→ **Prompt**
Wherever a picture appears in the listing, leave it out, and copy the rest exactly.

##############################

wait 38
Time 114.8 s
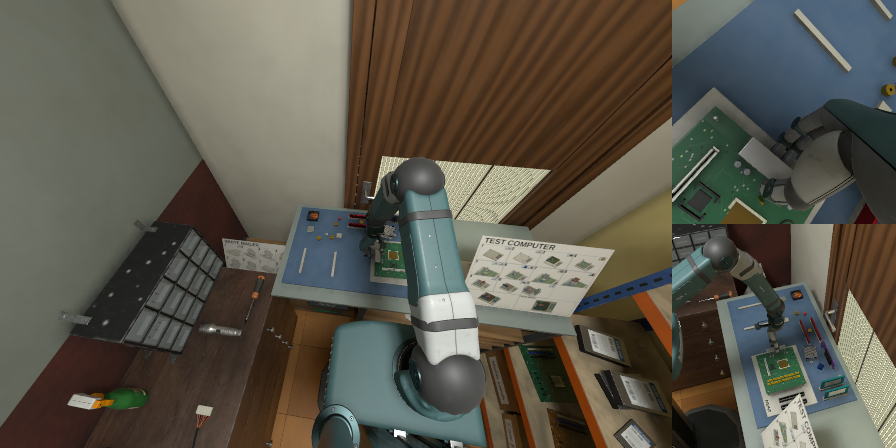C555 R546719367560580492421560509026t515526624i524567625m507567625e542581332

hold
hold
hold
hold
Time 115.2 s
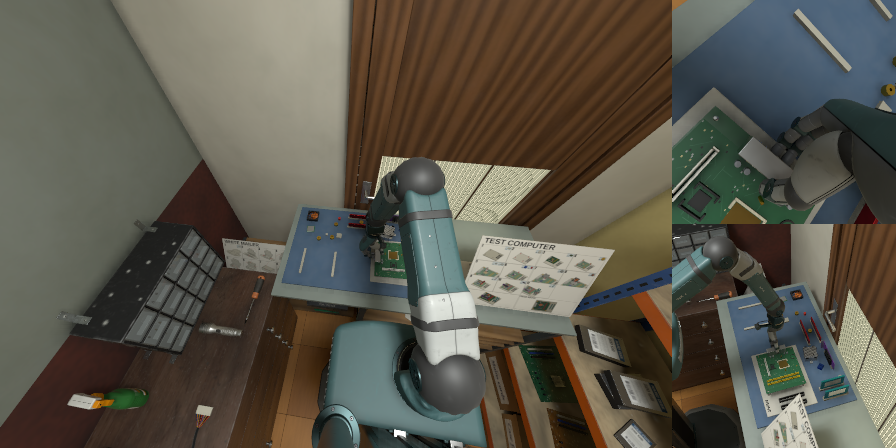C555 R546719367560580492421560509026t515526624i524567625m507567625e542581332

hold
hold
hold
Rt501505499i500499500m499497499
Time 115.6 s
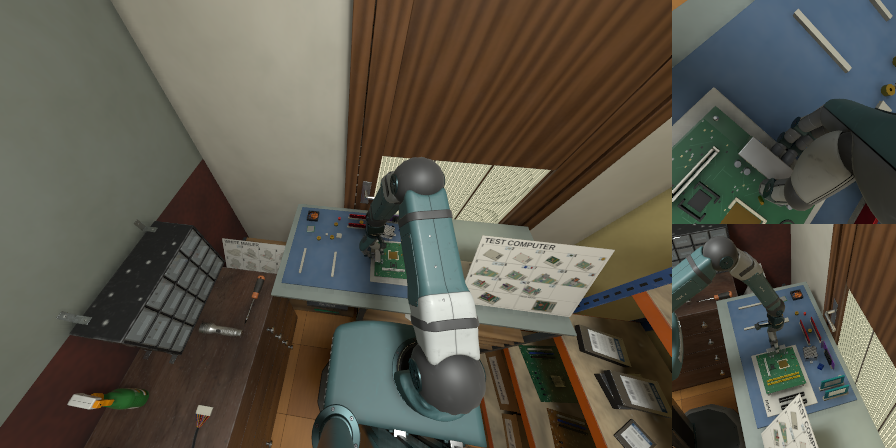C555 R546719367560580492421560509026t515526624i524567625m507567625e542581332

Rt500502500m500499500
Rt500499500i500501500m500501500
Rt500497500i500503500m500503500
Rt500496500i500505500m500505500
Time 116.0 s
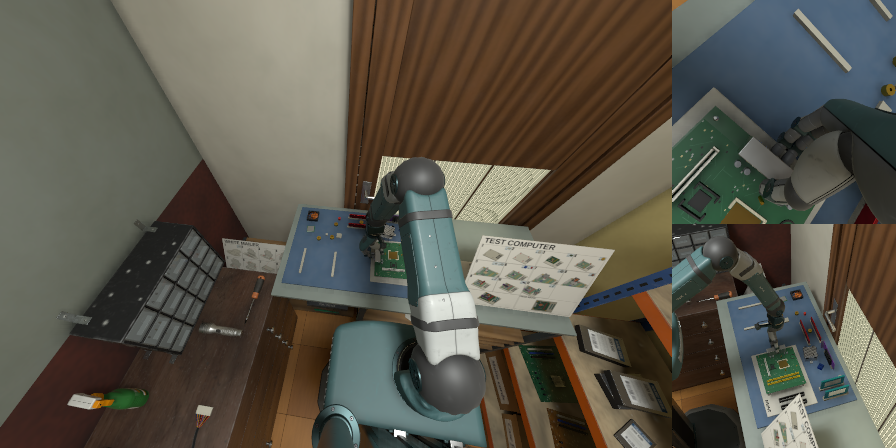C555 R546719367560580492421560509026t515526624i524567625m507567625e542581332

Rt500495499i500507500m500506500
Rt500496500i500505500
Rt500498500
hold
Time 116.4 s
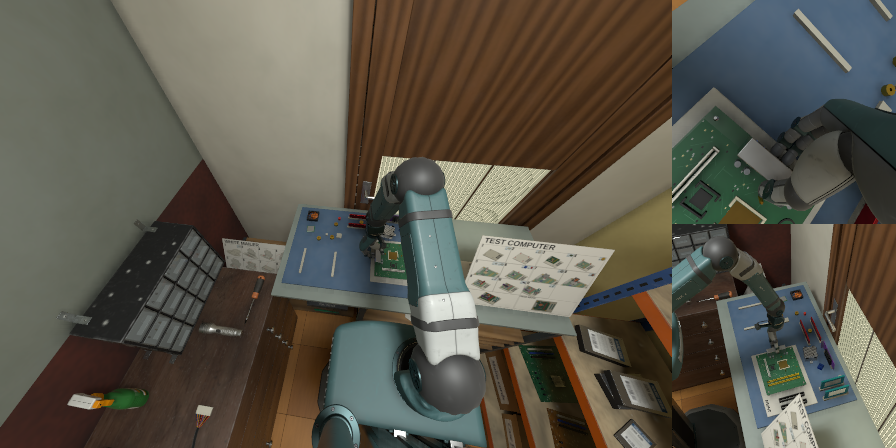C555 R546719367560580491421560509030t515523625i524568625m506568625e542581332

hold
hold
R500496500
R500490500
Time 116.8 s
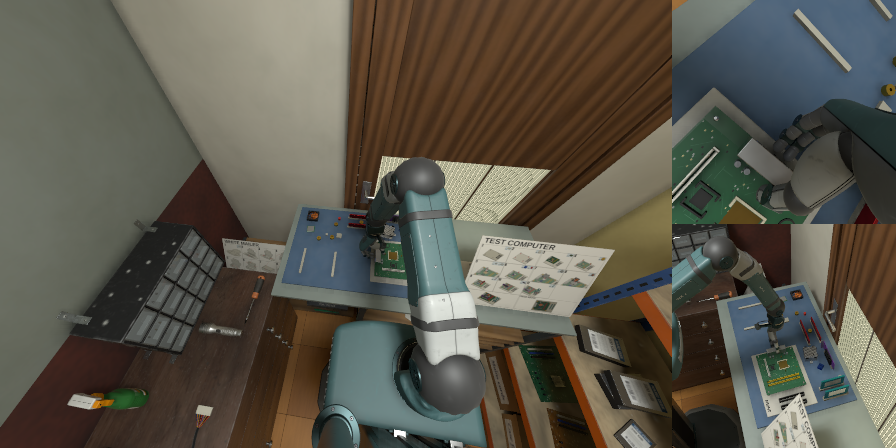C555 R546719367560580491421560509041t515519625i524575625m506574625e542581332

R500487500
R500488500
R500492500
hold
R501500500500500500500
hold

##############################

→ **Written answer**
wait 38
Time 114.8 s
C555 R546719367560580492421560509026t515526624i524567625m507567625e542581332

hold
hold
hold
hold
Time 115.2 s
C555 R546719367560580492421560509026t515526624i524567625m507567625e542581332

hold
hold
hold
Rt501505499i500499500m499497499
Time 115.6 s
C555 R546719367560580492421560509026t515526624i524567625m507567625e542581332

Rt500502500m500499500
Rt500499500i500501500m500501500
Rt500497500i500503500m500503500
Rt500496500i500505500m500505500
Time 116.0 s
C555 R546719367560580492421560509026t515526624i524567625m507567625e542581332

Rt500495499i500507500m500506500
Rt500496500i500505500
Rt500498500
hold
Time 116.4 s
C555 R546719367560580491421560509030t515523625i524568625m506568625e542581332

hold
hold
R500496500
R500490500
Time 116.8 s
C555 R546719367560580491421560509041t515519625i524575625m506574625e542581332

R500487500
R500488500
R500492500
hold
R501500500500500500500
hold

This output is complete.